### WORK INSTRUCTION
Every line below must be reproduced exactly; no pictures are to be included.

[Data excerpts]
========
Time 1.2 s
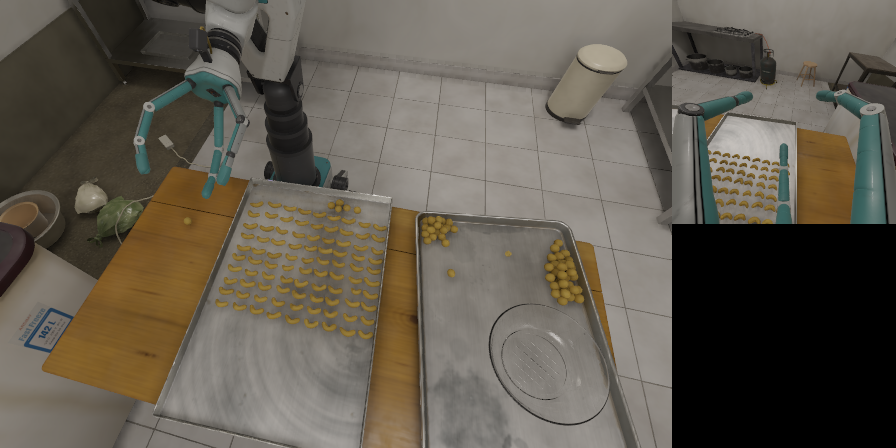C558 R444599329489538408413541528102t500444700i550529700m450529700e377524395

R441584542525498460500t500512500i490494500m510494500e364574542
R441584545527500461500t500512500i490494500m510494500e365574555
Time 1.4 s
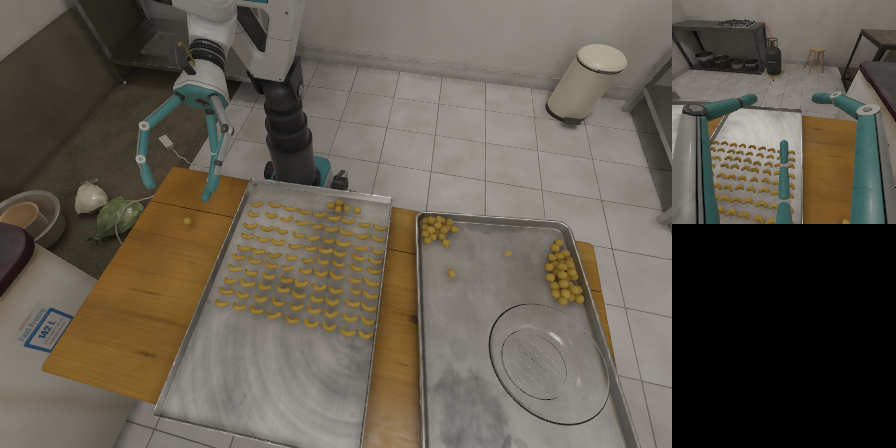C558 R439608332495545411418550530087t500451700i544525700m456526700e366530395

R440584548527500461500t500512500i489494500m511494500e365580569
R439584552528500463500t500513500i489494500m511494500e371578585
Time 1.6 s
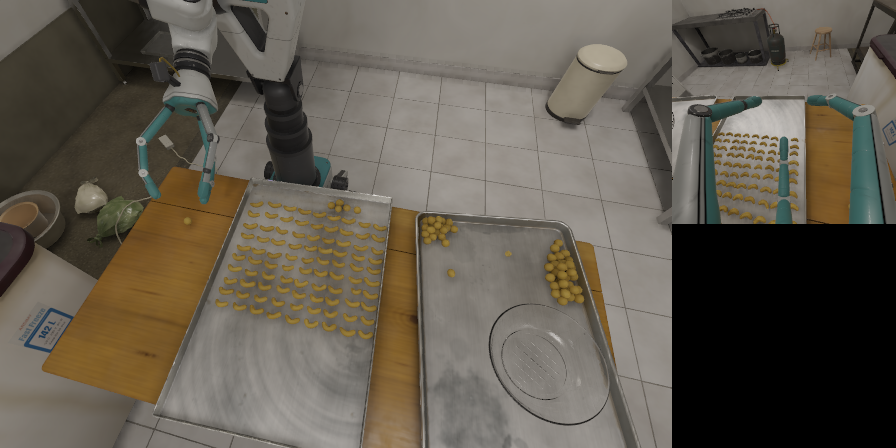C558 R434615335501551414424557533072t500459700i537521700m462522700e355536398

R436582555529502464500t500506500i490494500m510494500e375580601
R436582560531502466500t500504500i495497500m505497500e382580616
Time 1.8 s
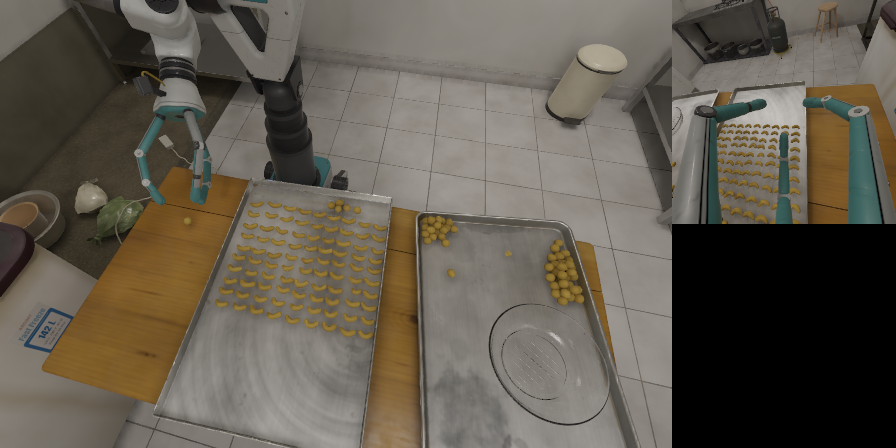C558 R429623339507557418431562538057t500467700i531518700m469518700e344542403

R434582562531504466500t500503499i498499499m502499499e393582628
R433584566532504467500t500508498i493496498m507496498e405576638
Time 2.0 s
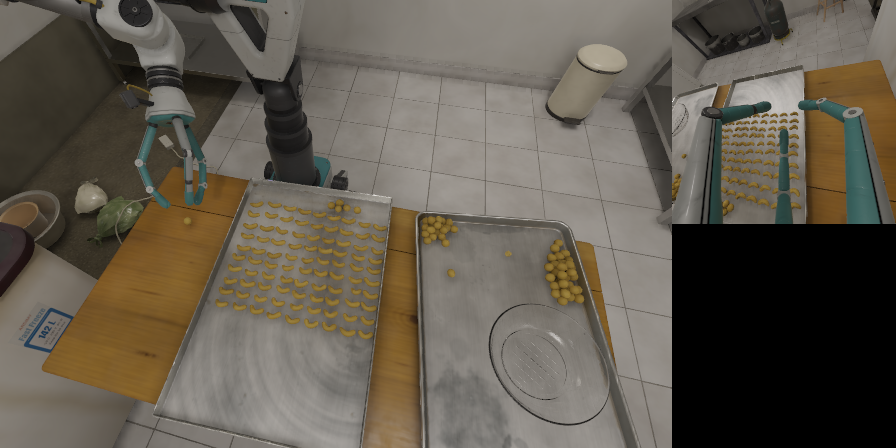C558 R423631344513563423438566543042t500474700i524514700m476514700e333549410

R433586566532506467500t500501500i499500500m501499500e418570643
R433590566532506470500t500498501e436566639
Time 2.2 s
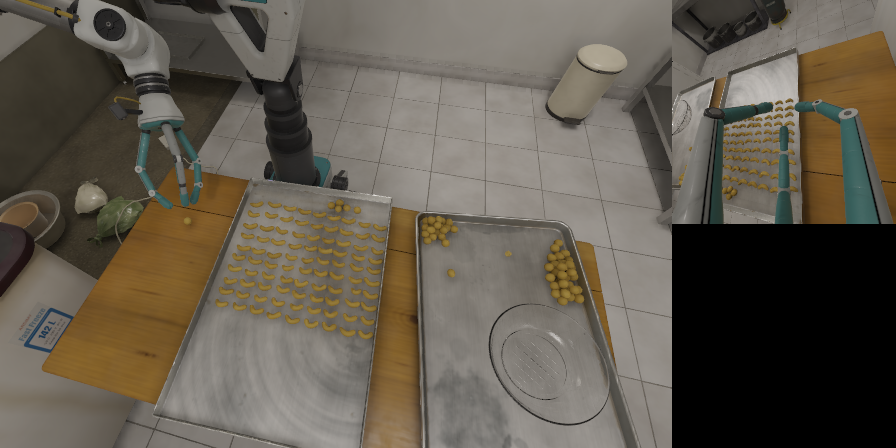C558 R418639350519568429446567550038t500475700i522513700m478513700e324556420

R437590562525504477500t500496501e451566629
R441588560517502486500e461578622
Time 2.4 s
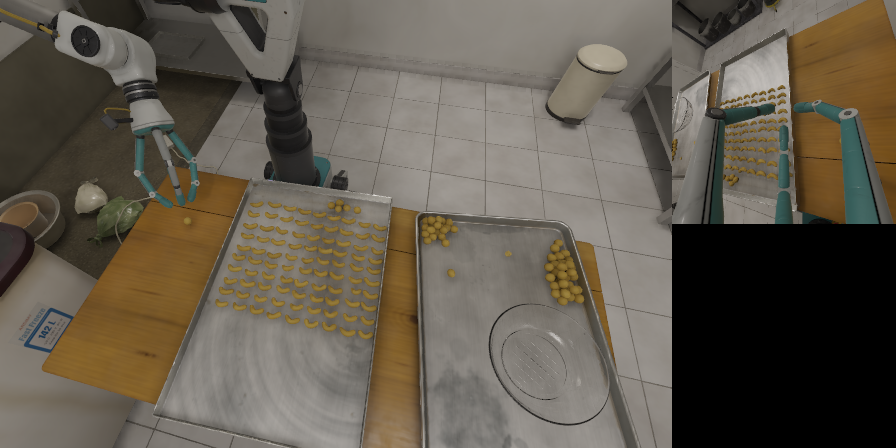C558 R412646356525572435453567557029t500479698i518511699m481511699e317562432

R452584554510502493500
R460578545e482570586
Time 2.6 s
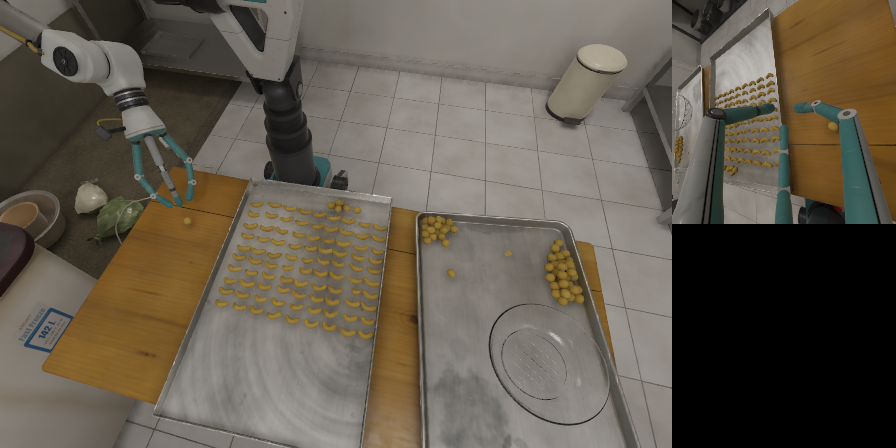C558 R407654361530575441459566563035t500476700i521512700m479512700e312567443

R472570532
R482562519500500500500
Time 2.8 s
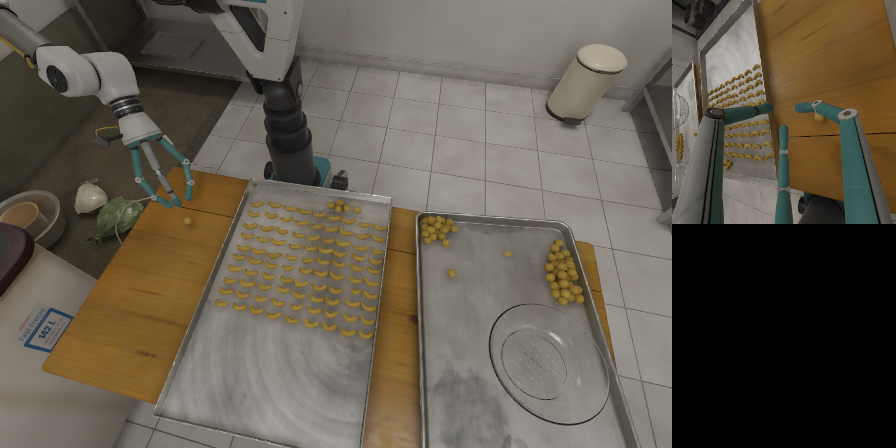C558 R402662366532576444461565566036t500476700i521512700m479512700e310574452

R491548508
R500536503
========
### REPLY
Time 1.2 s
C558 R444599329489538408413541528102t500444700i550529700m450529700e377524395

R441584542525498460500t500512500i490494500m510494500e364574542
R441584545527500461500t500512500i490494500m510494500e365574555
Time 1.4 s
C558 R439608332495545411418550530087t500451700i544525700m456526700e366530395

R440584548527500461500t500512500i489494500m511494500e365580569
R439584552528500463500t500513500i489494500m511494500e371578585
Time 1.6 s
C558 R434615335501551414424557533072t500459700i537521700m462522700e355536398

R436582555529502464500t500506500i490494500m510494500e375580601
R436582560531502466500t500504500i495497500m505497500e382580616
Time 1.8 s
C558 R429623339507557418431562538057t500467700i531518700m469518700e344542403

R434582562531504466500t500503499i498499499m502499499e393582628
R433584566532504467500t500508498i493496498m507496498e405576638
Time 2.0 s
C558 R423631344513563423438566543042t500474700i524514700m476514700e333549410

R433586566532506467500t500501500i499500500m501499500e418570643
R433590566532506470500t500498501e436566639
Time 2.2 s
C558 R418639350519568429446567550038t500475700i522513700m478513700e324556420

R437590562525504477500t500496501e451566629
R441588560517502486500e461578622
Time 2.4 s
C558 R412646356525572435453567557029t500479698i518511699m481511699e317562432

R452584554510502493500
R460578545e482570586
Time 2.6 s
C558 R407654361530575441459566563035t500476700i521512700m479512700e312567443

R472570532
R482562519500500500500
Time 2.8 s
C558 R402662366532576444461565566036t500476700i521512700m479512700e310574452

R491548508
R500536503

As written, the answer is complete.